Installation (for Debian based Linux distributions)

pip3 install bs4 python-dateutil flask
sudo apt-get install gunicorn3

Quick Start

git clone https://github.com/BrandonTang89/AutoCite.git
cd AutoCite_Web
chmod +x run_deployment_server.sh
./run_deployment_server.sh

AutoCite on AWS

AutoCite on AWS is the primary way that most people will have access to AutoCite. Static site hosting on AWS Simple Storage Service (S3) and AWS CloudFront caching is used to serve the webpage. AWS lambda is use for the main citation work. AWS RDS is used as a cache for the citations to reduce latency and reduce AWS lambda requests.

Flow Chart for Autocite on AWS

Autocite on AWS can be broken down into 2 different sections,

  1. Retrieving the static website HTML document of the site
  2. Creating the citations upon the "generate citations" button being clicked

Retrieving the static website HTML document of the site

When the user sends a get request to autocite.zapto.org or autocite.info.tm, the request will be rerouted to "https://d2chtxlgatshjb.cloudfront.net/", this is the domain of the cloudfront distribution of the S3 bucket configured to for static website hosting. From there, a cached version of the HTML document will be served to the user.

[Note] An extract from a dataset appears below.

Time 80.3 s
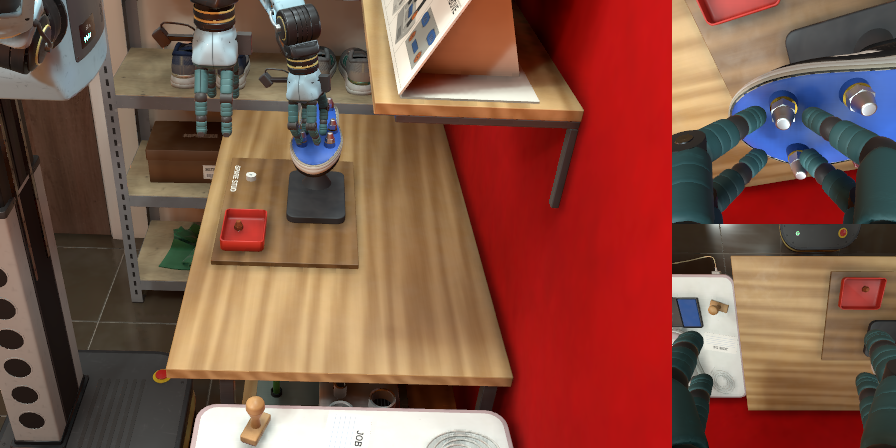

Cloudfront is used for 2 main reasons

  1. Transport layer security (TLS) by securing the communication with an SSL certificate
  2. Reduced latency as the HTML document is cached at edge servers by AWS

Creating the citations upon the "generate citations" button being clicked

Cache Check

When the generate citations is clicked, the entire batch of citations are sent via a post request to AWS API Gateway which sends a trigger to AWS lambda to connect to the database to check for cached citations.

The database is organised as such

database
|
--- autocite_cache (schema)
     |
     --- Records (table)
          |
          | --- hash
          | --- citation

Where "hash" is formed by performing a SHA1 hash on a concatenated string of the raw URL and the citation format (APA or Chicago). This is done to ensure that both the URL and format are used to define a unique citation. Furthermore, the hashing of any input to the SQL query helps to protect against SQL injection attacks.

Citation is a column that stores the citation of the URL and citation format used to form the hash. It is stored without the date accessed in the case of a Chicago formatted citation. This is because the citation may be retrieved at a different date than it is cached.

Citing Un-Cached Citations

Citations that were not found in cached are sent to another AWS Lambda function to be cited asynchronously. A separate lambda request is sent for each citation. This greatly increases the speed of the citations being made as they are done in parallel.

Updating Cache with New Citations

When all the citations have arrived for the user, they are displayed to the user in the output box. In the background, a cache update request is sent. Sending a separate request for cache update as opposed to doing it in the lambda function to create new citations improves speed as only one connection to the database is need for the update. Furthermore, this ensures that the database is not overflowed with connections, preventing a denial of service attack.